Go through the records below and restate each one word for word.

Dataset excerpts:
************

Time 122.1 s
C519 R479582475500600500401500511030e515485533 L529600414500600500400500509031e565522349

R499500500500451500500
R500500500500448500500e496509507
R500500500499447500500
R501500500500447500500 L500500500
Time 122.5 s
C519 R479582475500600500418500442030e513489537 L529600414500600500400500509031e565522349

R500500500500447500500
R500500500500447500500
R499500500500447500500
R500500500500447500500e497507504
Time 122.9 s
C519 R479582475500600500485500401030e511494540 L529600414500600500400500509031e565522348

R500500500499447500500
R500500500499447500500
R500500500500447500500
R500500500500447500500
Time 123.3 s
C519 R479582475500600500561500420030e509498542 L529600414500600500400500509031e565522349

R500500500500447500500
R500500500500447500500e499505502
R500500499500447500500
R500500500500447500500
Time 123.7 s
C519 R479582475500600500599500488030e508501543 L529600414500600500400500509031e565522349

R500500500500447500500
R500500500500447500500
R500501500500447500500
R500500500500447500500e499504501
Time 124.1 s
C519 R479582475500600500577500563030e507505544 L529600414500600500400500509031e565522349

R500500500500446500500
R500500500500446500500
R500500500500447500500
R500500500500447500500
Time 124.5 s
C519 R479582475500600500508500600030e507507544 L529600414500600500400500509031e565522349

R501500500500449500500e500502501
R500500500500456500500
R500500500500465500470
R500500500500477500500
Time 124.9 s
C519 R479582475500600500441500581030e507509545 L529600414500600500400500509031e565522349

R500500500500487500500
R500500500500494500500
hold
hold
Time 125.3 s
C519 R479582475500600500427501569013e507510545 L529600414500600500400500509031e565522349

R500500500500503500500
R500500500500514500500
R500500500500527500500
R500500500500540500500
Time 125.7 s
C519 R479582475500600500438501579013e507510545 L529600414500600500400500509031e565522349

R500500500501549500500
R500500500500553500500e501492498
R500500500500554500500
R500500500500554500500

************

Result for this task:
Time 122.1 s
C519 R479582475500600500401500511030e515485533 L529600414500600500400500509031e565522349

R499500500500451500500
R500500500500448500500e496509507
R500500500499447500500
R501500500500447500500 L500500500
Time 122.5 s
C519 R479582475500600500418500442030e513489537 L529600414500600500400500509031e565522349

R500500500500447500500
R500500500500447500500
R499500500500447500500
R500500500500447500500e497507504
Time 122.9 s
C519 R479582475500600500485500401030e511494540 L529600414500600500400500509031e565522348

R500500500499447500500
R500500500499447500500
R500500500500447500500
R500500500500447500500
Time 123.3 s
C519 R479582475500600500561500420030e509498542 L529600414500600500400500509031e565522349

R500500500500447500500
R500500500500447500500e499505502
R500500499500447500500
R500500500500447500500
Time 123.7 s
C519 R479582475500600500599500488030e508501543 L529600414500600500400500509031e565522349

R500500500500447500500
R500500500500447500500
R500501500500447500500
R500500500500447500500e499504501
Time 124.1 s
C519 R479582475500600500577500563030e507505544 L529600414500600500400500509031e565522349

R500500500500446500500
R500500500500446500500
R500500500500447500500
R500500500500447500500
Time 124.5 s
C519 R479582475500600500508500600030e507507544 L529600414500600500400500509031e565522349

R501500500500449500500e500502501
R500500500500456500500
R500500500500465500470
R500500500500477500500
Time 124.9 s
C519 R479582475500600500441500581030e507509545 L529600414500600500400500509031e565522349

R500500500500487500500
R500500500500494500500
hold
hold
Time 125.3 s
C519 R479582475500600500427501569013e507510545 L529600414500600500400500509031e565522349

R500500500500503500500
R500500500500514500500
R500500500500527500500
R500500500500540500500
Time 125.7 s
C519 R479582475500600500438501579013e507510545 L529600414500600500400500509031e565522349

R500500500501549500500
R500500500500553500500e501492498
R500500500500554500500
R500500500500554500500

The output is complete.